Q. What is multifactor authentication (MFA)?

Whether someone is granted access to specific data is determined in the access control process, which is based upon three steps:

  1. Identification (“I’m Jane”)
  2. Authentication (“It’s true, you are Jane”)
  3. Authorization (“I see you are Jane, and you are allowed access to this information.”)

Most online authentication is accomplished using a single authentication factor; a username and password. To gain access to data protected this way, you must simply know the username and password. But as we have seen, even if you don’t share your username and password, they are ways people can steal them from you. Multifactor authentication introduces another layer of security that isn’t something you know, but rather something you have in your possession, making it much more difficult to steal.

Q. What are the available types of authentication factors?

There are four types of authentication factors.

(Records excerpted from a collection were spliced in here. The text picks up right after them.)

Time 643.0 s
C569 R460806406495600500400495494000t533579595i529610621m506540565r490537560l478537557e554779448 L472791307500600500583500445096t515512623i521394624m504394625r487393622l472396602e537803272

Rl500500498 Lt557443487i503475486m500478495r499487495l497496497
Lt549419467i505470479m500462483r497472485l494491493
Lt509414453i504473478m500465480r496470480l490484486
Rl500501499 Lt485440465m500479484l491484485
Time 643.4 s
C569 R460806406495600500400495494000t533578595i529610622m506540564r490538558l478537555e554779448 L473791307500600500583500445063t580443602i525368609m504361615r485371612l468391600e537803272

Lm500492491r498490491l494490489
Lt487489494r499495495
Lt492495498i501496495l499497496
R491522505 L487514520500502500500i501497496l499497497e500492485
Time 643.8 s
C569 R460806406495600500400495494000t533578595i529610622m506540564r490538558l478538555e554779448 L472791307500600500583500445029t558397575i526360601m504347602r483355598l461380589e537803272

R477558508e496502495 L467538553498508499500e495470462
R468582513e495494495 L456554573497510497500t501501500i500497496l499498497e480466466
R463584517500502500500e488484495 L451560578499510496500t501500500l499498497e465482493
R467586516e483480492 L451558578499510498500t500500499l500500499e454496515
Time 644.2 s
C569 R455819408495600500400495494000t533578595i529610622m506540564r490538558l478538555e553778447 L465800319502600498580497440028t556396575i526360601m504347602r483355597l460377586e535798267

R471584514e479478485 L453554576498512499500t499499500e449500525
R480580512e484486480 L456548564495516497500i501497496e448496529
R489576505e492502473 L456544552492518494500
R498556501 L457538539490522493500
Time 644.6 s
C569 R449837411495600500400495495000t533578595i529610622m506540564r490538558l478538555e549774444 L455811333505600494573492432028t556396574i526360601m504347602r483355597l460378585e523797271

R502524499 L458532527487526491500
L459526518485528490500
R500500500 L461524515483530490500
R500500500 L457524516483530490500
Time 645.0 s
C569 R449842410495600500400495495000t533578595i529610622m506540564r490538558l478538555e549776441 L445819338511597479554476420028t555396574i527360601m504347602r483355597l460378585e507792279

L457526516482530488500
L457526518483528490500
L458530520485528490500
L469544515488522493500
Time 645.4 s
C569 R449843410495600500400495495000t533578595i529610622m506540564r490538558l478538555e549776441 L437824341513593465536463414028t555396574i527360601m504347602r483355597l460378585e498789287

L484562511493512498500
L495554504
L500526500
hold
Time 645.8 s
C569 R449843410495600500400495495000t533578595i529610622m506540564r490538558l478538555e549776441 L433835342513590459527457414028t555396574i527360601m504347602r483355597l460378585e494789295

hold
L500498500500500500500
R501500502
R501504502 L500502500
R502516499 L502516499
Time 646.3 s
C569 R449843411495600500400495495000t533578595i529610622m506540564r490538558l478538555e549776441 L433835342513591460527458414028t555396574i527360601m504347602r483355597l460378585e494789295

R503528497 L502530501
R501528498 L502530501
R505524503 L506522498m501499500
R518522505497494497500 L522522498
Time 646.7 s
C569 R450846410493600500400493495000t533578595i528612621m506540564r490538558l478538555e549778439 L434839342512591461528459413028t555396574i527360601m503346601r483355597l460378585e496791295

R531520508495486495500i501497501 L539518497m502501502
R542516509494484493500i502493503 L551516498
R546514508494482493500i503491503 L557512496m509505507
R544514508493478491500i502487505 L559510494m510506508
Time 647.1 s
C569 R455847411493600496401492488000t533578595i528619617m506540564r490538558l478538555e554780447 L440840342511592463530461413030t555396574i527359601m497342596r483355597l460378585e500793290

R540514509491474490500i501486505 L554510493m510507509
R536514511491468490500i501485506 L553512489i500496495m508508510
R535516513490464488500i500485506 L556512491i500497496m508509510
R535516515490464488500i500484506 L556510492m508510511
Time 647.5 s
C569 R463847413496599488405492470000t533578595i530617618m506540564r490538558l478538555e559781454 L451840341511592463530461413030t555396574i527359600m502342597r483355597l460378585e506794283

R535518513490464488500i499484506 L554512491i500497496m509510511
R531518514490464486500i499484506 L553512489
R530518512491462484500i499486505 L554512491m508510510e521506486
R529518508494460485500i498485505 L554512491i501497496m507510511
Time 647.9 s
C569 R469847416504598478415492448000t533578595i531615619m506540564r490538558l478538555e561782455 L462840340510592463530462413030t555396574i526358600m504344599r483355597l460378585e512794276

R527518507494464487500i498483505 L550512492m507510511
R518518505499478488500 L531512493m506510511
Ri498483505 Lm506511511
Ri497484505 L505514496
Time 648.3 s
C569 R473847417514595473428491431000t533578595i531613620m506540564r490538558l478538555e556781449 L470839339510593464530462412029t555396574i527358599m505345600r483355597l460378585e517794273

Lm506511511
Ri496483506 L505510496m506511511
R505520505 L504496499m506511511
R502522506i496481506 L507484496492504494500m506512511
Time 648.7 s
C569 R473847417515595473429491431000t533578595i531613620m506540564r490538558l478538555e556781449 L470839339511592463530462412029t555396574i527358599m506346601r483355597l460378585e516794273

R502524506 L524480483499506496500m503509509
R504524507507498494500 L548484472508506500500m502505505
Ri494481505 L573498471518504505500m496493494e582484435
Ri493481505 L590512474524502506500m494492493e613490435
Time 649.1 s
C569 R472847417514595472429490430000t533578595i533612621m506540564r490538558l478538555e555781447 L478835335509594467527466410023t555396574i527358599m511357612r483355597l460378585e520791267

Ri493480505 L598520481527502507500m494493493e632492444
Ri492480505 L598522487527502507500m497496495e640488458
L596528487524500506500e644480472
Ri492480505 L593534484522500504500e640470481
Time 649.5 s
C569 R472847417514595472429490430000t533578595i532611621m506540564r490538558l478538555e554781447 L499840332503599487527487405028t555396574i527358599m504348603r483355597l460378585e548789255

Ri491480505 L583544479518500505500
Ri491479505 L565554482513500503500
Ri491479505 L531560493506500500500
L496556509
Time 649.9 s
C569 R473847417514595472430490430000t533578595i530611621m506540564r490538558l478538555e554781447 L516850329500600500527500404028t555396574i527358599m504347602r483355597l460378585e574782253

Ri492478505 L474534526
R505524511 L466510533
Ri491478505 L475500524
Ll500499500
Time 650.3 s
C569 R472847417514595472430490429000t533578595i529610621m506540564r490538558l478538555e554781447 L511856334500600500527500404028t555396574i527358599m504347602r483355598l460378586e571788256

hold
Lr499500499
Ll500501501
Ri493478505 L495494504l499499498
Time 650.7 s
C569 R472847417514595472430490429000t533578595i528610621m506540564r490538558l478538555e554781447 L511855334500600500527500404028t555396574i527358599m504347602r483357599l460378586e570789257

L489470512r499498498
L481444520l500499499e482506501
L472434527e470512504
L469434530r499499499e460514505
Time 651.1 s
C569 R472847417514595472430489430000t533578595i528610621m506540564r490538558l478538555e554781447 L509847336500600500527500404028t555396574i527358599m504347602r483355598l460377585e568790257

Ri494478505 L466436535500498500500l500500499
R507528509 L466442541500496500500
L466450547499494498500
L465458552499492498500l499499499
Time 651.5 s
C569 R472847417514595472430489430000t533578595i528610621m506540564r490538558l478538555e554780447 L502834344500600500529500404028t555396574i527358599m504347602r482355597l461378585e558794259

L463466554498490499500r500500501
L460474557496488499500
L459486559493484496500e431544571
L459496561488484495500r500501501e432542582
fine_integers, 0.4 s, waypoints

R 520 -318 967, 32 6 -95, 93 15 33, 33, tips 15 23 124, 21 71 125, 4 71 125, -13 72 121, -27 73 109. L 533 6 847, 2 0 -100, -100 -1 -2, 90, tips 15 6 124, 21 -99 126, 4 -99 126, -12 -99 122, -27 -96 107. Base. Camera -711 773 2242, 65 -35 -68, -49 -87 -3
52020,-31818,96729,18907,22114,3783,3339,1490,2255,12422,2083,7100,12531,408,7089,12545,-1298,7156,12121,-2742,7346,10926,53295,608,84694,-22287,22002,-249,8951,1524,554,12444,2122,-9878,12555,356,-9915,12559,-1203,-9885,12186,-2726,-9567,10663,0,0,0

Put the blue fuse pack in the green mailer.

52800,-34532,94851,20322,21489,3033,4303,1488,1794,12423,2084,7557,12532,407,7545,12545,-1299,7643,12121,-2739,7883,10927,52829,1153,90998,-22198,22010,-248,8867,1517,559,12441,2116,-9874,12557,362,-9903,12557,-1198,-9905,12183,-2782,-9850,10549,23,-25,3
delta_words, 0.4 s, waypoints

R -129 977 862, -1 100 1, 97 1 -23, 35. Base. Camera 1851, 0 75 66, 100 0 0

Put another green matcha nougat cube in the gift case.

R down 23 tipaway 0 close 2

  • Knowledge: Knowledge-based authentication (KBA) requires users to provide information to log in (username, password, PIN, or answers to secret questions).
  • Possession: Requires users to prove they have something in their possession that the system knows is theirs (a device [phone, PC], a hard token [USB or stand-alone], an ID card, etc.)
  • Inherence: Using biometrics, the system can prove you are who you say you are (retina or iris scan, fingerprint scan, voice recognition, facial recognition, etc.)
  • Context: Also known as Adaptive Authentication, the user’s context of use (i.e., time, location, device, browser) is checked against a stored profile. If it matches, the user does not have to do anything. If not, they must authenticate their second factor using another type.

To be considered multifactor authentication, the security solution must combine factors from two or more types. For example, requesting a password and sending a code to the user’s email address would not qualify as multiple factors because they are both accessed using something you know. Remember: The challenge is to make it hard for someone else to pretend to be you while also making it easy for you to prove it is you.

Q. What are the methods and best practices for making MFA a good user experience?

  • Recognize that extra authentication disrupts users’ tasks and ensure they understand why the security is necessary.
  • Provide multiple options for completing the second factor so that users are more likely to find the one that works for them.
  • Provide back-up methods, like phone numbers or codes, to support users who lost access to their primary method, (i.e., are away from their phone or lost their token).
  • Provide clear next steps for users and staff when authentication fails so that authorized users can correct their mistake and get back to doing their task.
  • Help prevent unauthorized access by proactively notifying users of access attempts and failures.
  • Ensure each step in the authentication process meets accessibility requirements.

Q. Which companies are doing MFA and what are the trends?

Many companies are now offering multifactor authentication security on the data they provide online. Government organizations, financial institutions, healthcare companies, online storage companies, and social media have largely adopted multifactor authentication to keep their data more secure. Typically, companies use username and password as the first factor (knowledge) and offer an optional second factor (to their customers who choose to enroll), where they send a code via text message to your mobile phone (possession). Some companies are exploring ways to eliminate the security code from the process because of its usability and security issues. Requiring users to copy the code introduces opportunities for mistakes, and there is a security hole created when the code is sent via cell service where it can be intercepted.

As technology evolves, so too will our methods of keeping data secure. Case in point: We’re seeing more companies trend toward biometric measures. Mobile phone and computer manufacturers are increasingly incorporating fingerprint and now even cutting-edge face-scanning technologies that provide a more secure environment while maintaining a relatively simple and streamlined user experience.